Eppure questi versi non rappresentano, e non possono farlo, alcuna catarsi dalla sofferenza stessa: essi sono i chiodi di cui l’autrice si è servita per fissare sulla parete della sua vita ogni istante, ogni immagine, ogni vibrazione, ogni tumulto che ha contraddistinto i suoi giorni.
Non c’è salvezza, non c’è catarsi, non c’è resurrezione, solo bisogno estremo di guardare bene in faccia il dramma per attraversarlo, per farsene attraversare.
Nel 1956 Agota Kristof, ventenne, fugge dall’Ungheria insieme a sua figlia di quattro mesi, abbandonando i quaderni su cui aveva scritto le sue prime poesie. La lotta contro l’oblio si traduce in una strenua volontà della memoria con la quale la scrittrice cerca di recuperare i versi perduti e, là dove l’impotenza del ricordo fa vacillare l’anelito alla sopravvivenza, ecco che subentra la possibilità di reinventarli.
Nel 2017 le Éditions Zoé pubblicano tutte le poesie dell’autrice, realizzando, anche se in ritardo, il suo desiderio di vederle riunite in un libro.
Le poesie pubblicate in Chiodi hanno il sapore della sabbia del deserto che prosciuga la linfa vitale, che soffoca il seme, che rallenta i passi, che inasprisce la speranza. Ognuna di esse racconta un frammento di storia che mai più potrà avere un lieto fine poiché, nell’attimo in cui la storia stessa è deflagrata, tutto ha perso intensità, propulsione, sapore e luce.
Leggendo, intuiamo però che non è ad un lieto fine che la scrittrice e poetessa ha mai avuto intenzione di condurci: piuttosto la sua scrittura, scabra e ruvida, è stata usata per scendere in profondità, avanzando in verticale dalla superficie levigata e corrotta della realtà verso il nucleo del male, il centro ribollente in cui il dolore fluttua come magma ancestrale.

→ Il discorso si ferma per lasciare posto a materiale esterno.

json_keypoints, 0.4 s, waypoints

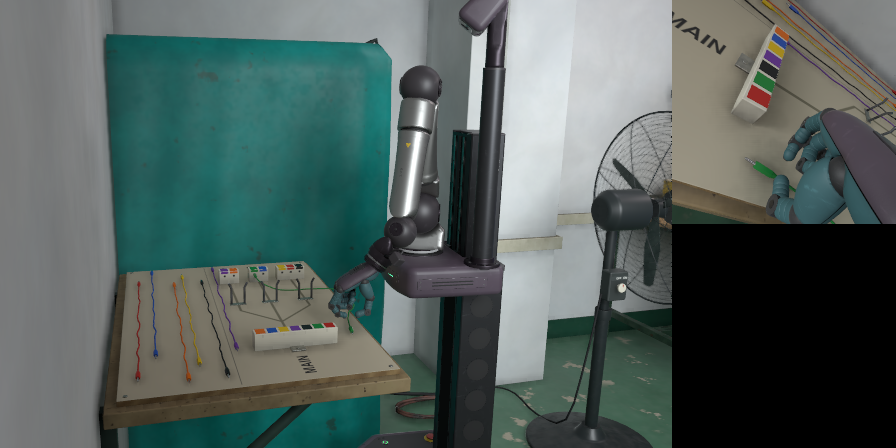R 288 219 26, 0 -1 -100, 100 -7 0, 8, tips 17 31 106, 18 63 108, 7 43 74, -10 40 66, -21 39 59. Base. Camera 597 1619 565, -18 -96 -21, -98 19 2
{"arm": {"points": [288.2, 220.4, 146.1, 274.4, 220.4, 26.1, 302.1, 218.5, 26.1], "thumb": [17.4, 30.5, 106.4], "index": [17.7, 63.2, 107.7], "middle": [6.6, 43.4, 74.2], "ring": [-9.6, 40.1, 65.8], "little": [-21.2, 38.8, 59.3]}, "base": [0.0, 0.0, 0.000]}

Se la poesia non è mai luogo di salvezza, ma solo di atroce quanto straordinaria consapevolezza, allora quella praticata da Agota Kristof è una poesia che rifiuta con lucida caparbietà sia la salvezza sia l’illusione che mai diventerà una strada per arrivarci.
‘Ricordatevi di me alberi bianchi/occhi scuri scuri/ricordatevi di me solo i muri/mi sono rimasti attorno ma nemmeno loro/mi amano/e le ombre entrano dentro inutile/che io chiuda la porta non hanno volto/stanno ferme e mi guardano/e chiedono perché piangi non ti ricordi/io di cosa io di chi e le ombre ridono/con le loro tristi mani incolori/ …’

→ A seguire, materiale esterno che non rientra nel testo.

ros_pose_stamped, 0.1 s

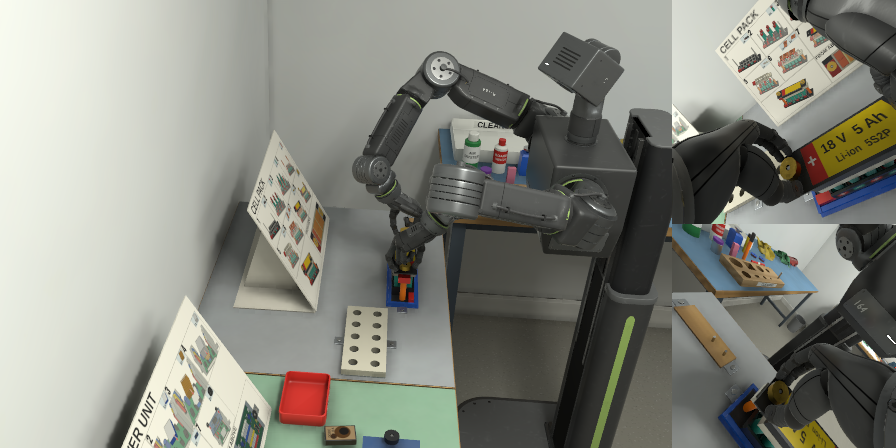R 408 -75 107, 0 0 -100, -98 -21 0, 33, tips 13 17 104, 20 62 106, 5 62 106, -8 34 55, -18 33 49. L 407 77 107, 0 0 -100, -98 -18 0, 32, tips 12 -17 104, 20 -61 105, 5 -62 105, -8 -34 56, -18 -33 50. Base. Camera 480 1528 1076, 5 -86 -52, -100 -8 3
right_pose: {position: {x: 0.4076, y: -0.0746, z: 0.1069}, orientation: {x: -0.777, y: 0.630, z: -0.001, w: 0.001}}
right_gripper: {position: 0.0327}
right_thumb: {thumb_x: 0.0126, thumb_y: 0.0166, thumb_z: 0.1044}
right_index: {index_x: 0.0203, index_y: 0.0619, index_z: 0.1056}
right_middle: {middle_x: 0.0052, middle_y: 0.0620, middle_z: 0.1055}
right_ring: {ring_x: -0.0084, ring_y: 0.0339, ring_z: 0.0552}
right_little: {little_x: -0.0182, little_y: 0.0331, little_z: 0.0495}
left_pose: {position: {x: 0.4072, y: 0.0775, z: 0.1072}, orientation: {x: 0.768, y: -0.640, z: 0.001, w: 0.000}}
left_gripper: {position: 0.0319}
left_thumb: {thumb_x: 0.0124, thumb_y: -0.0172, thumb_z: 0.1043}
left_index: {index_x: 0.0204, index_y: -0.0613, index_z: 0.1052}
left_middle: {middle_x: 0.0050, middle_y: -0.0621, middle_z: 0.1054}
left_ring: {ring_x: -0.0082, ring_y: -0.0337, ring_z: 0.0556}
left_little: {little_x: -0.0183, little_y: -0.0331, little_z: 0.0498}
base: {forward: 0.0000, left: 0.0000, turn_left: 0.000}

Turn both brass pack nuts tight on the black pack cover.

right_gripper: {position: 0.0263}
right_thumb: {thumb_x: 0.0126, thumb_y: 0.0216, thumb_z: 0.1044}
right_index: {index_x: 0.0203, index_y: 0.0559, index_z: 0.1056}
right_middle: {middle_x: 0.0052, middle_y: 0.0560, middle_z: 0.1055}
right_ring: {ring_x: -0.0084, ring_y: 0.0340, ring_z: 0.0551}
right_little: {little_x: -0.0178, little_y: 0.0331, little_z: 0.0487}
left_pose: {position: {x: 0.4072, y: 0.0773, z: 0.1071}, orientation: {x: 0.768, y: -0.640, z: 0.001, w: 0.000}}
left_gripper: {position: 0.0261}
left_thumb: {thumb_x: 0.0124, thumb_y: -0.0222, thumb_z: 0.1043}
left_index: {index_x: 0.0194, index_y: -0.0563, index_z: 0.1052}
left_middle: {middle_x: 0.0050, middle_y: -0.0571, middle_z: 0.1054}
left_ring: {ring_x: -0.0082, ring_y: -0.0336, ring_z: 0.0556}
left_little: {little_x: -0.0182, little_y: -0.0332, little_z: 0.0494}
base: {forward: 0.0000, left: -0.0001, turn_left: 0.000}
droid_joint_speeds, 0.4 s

Nelle poesie di ‘CHIODI’ il bianco è spesso il colore della morte, dell’abbandono, dello spaesamento, della sconfitta; è una dichiarazione di ribaltamento del senso che ha perduto il suo candore e che non è più capace né di rassicurare né di addolcire.

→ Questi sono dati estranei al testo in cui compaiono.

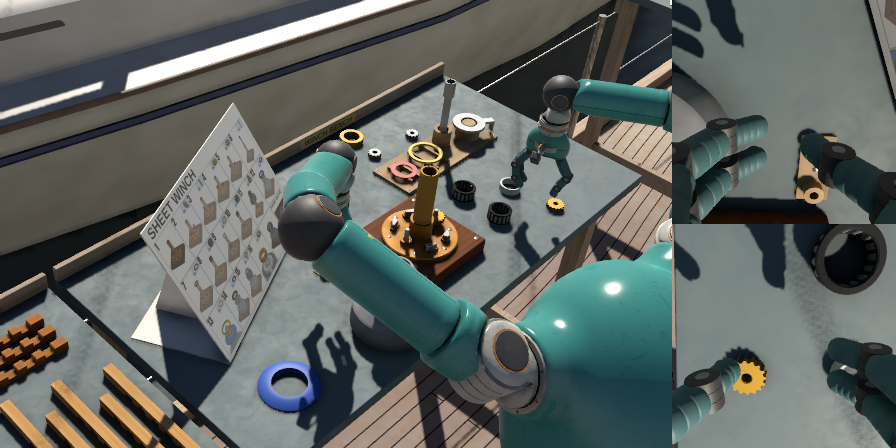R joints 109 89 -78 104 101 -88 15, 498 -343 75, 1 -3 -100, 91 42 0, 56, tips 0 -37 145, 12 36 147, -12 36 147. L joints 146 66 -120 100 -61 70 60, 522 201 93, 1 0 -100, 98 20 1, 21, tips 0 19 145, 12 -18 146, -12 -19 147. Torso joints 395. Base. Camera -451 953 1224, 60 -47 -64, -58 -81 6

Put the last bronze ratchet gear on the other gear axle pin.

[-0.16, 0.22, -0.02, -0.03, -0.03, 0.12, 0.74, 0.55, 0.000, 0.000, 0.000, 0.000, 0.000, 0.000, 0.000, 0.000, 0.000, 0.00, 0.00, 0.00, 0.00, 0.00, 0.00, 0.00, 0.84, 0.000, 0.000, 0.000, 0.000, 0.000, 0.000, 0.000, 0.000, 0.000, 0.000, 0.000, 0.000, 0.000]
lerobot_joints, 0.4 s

Ogni verso ha terminazioni spigolose che non accompagnano il lettore verso quello successivo con la soavità di una poesia scritta per consolare, ma con l’asprezza di chi non può mistificare il vero compito della poesia, il suo più sublime fine, ovvero quello di squarciare il buio e trarne un buio ancora più fitto, più denso, più compatto.
La finzione letteraria non appartiene ad Agota Kristof così come non le è appartenuta quella esistenziale. Nulla può svelare il significato più recondito, se prima non si accetta di dover affrontare i frutti che il seme dell’oscurità ha fatto germogliare nella carne.
Quale valore, dunque, può mai avere quella bellezza che rifiuta di accompagnarsi all’urgenza della verità? Cerniera tra bellezza e verità sono quei versi che non lasciano niente di intentato e che ancora e ancora provano a tirar fuori, a mani nudi, il fardello della storia che richiede partecipazione attiva, concreta, sofferta, a volte disperata.
‘Lentamente imbianca la notte sul viso senza sole/incessanti le stelle cadono/in profondi laghi scuri cadono/e in profondi boschi cadono/le stelle’ …
L’estrema certezza è nella voragine che incombe e che a un certo punto si spalanca, inghiottendo tutto, persino la certezza stessa; tuttavia non si cancellerà la sensazione di aver sfiorato, annusato, adocchiata seppure da lontano la meraviglia di aver potuto cogliere in una notte senza stelle un unico, brevissimo fulgore. Quello che la poesia lascia quando consente ai poeti di avvicinarsi alla fiamma, senza bruciarsi.
A chi una volta chiese ad Agota Kristof se non vedesse un po’ di luce in fondo al tunnel, lei rispose: “Assolutamente no”.
E questo no sa di dolore, di tragica perdita, ma anche di ostinata libertà.